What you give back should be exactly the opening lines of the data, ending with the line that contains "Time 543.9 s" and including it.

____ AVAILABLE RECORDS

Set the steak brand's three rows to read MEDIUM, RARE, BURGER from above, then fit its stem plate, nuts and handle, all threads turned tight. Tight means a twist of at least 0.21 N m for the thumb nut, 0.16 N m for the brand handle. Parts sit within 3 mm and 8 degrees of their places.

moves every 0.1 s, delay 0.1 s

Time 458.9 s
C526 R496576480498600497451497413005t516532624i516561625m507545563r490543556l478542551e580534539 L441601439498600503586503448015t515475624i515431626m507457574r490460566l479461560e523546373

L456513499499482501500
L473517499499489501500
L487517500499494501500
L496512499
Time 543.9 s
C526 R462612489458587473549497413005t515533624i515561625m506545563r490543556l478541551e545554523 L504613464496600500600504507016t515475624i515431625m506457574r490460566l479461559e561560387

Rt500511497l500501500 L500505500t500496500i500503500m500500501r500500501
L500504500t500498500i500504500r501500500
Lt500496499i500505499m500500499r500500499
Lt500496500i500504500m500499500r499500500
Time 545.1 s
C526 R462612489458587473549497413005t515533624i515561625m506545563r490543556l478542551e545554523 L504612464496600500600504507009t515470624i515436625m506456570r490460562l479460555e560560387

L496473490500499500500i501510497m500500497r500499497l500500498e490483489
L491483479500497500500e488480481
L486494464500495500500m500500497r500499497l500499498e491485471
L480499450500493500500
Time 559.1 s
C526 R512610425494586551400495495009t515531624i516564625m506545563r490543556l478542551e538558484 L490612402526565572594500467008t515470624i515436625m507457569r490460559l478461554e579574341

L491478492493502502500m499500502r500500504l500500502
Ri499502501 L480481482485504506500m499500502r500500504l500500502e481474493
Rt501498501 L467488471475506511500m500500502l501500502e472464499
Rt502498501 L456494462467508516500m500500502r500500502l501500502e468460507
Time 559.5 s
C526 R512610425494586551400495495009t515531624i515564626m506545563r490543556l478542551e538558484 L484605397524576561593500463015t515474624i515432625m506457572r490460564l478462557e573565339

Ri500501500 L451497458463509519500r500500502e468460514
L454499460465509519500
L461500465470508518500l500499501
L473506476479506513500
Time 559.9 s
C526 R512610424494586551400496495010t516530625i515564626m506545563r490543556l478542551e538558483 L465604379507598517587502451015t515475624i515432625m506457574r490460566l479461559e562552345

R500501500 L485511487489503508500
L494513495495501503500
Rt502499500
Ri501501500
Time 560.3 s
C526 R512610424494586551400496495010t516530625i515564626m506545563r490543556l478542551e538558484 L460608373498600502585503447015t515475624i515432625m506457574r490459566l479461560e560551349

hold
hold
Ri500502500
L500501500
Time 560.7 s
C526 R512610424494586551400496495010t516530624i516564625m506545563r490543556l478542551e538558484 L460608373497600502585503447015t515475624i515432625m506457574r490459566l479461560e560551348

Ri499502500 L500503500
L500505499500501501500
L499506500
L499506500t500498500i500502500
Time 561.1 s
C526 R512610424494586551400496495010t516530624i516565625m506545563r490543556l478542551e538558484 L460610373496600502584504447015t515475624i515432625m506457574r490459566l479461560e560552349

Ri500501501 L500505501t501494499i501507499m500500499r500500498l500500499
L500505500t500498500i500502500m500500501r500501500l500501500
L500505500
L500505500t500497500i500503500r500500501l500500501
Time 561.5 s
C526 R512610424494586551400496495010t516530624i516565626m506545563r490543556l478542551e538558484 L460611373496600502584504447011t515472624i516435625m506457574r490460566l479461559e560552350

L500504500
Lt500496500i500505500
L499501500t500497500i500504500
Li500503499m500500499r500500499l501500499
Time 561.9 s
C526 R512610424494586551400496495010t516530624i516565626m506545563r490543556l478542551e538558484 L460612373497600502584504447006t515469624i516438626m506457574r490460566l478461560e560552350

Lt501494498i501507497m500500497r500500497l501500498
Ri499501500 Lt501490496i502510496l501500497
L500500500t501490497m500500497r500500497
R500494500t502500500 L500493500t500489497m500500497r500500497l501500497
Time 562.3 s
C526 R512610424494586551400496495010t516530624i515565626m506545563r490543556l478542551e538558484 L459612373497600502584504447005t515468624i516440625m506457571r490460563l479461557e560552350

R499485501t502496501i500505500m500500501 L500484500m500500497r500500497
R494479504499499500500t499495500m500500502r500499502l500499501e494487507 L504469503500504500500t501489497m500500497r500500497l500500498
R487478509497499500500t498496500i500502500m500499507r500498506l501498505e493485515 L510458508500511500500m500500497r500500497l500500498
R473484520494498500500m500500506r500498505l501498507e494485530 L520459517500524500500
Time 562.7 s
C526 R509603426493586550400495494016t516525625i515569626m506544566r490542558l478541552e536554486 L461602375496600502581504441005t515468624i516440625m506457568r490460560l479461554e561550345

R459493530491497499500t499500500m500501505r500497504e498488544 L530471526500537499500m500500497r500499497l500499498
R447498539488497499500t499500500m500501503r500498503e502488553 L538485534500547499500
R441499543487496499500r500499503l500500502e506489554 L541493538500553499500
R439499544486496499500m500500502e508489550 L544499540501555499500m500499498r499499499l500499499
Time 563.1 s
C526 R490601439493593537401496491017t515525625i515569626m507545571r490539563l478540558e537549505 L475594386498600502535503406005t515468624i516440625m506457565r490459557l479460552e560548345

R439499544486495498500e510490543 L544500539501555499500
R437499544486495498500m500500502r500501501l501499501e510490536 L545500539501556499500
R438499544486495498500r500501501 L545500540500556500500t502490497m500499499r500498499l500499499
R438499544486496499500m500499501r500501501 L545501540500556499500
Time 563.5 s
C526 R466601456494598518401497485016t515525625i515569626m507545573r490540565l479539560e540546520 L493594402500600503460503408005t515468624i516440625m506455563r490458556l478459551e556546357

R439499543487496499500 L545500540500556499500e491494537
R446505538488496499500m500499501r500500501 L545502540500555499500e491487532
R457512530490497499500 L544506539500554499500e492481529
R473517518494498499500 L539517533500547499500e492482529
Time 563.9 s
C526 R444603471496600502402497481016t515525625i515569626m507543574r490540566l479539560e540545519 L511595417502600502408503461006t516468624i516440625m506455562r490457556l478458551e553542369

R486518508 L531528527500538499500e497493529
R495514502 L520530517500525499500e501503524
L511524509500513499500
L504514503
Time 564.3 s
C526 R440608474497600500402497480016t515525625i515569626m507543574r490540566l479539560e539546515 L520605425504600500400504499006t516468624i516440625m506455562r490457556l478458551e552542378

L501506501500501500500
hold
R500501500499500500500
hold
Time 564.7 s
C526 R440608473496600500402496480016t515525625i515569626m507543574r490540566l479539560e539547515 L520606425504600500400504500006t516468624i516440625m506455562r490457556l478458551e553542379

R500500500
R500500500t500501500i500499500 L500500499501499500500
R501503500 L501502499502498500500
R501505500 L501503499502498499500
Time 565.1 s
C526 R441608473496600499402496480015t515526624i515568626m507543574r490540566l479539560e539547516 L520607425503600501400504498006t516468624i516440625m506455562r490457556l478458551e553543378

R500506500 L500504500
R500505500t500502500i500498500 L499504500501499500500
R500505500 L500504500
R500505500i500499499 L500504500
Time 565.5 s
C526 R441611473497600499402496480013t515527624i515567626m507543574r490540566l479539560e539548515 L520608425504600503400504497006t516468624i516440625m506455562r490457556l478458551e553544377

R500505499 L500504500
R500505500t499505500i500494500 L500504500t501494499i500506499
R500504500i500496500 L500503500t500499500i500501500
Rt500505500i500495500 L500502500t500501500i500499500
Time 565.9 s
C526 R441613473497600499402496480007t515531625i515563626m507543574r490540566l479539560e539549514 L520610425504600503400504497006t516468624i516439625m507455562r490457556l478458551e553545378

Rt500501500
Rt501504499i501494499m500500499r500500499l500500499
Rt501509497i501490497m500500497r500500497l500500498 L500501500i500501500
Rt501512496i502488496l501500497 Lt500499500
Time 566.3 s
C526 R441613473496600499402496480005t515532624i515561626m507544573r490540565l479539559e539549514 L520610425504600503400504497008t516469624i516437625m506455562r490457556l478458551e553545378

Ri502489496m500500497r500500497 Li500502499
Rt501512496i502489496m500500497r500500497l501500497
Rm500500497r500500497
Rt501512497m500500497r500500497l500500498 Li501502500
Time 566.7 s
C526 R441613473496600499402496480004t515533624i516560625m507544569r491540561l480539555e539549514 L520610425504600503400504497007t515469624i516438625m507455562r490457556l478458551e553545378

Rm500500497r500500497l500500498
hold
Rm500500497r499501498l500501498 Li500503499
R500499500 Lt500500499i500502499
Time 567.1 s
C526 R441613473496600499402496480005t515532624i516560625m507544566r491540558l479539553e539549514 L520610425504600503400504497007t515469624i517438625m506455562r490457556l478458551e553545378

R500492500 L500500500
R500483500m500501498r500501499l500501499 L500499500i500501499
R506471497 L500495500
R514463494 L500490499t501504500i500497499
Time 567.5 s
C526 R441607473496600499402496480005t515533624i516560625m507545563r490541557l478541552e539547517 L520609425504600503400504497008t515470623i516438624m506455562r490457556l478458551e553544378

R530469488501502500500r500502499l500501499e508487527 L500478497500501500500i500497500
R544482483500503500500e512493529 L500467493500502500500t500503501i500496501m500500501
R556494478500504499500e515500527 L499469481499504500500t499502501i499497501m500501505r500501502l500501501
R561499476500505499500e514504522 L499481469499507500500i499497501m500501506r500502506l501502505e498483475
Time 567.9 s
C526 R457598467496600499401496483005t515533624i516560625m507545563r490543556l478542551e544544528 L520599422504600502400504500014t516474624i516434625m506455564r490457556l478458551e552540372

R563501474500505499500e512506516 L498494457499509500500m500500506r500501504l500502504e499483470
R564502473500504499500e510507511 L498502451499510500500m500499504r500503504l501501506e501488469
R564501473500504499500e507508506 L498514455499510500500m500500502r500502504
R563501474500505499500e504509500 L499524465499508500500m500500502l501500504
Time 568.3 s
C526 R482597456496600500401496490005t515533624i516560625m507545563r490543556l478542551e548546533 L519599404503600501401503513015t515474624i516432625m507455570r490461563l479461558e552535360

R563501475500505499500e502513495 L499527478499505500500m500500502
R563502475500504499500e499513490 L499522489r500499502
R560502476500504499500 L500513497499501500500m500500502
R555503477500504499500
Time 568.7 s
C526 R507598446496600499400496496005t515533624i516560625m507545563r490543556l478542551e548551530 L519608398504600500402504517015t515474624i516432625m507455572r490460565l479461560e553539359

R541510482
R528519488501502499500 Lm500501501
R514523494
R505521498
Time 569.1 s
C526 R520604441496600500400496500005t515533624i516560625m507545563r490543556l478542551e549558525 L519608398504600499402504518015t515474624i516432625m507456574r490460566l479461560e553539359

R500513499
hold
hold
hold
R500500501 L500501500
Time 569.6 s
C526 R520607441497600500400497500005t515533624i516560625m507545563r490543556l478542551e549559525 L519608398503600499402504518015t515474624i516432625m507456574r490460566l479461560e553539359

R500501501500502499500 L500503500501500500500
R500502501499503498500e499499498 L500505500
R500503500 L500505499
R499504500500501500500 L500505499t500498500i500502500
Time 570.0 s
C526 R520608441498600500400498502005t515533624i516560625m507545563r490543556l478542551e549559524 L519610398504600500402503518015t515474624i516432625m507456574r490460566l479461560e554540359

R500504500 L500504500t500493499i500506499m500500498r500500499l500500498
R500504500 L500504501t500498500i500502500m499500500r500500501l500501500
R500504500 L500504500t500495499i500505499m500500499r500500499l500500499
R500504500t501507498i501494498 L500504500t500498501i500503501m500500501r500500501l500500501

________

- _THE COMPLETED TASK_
Set the steak brand's three rows to read MEDIUM, RARE, BURGER from above, then fit its stem plate, nuts and handle, all threads turned tight. Tight means a twist of at least 0.21 N m for the thumb nut, 0.16 N m for the brand handle. Parts sit within 3 mm and 8 degrees of their places.

moves every 0.1 s, delay 0.1 s

Time 458.9 s
C526 R496576480498600497451497413005t516532624i516561625m507545563r490543556l478542551e580534539 L441601439498600503586503448015t515475624i515431626m507457574r490460566l479461560e523546373

L456513499499482501500
L473517499499489501500
L487517500499494501500
L496512499
Time 543.9 s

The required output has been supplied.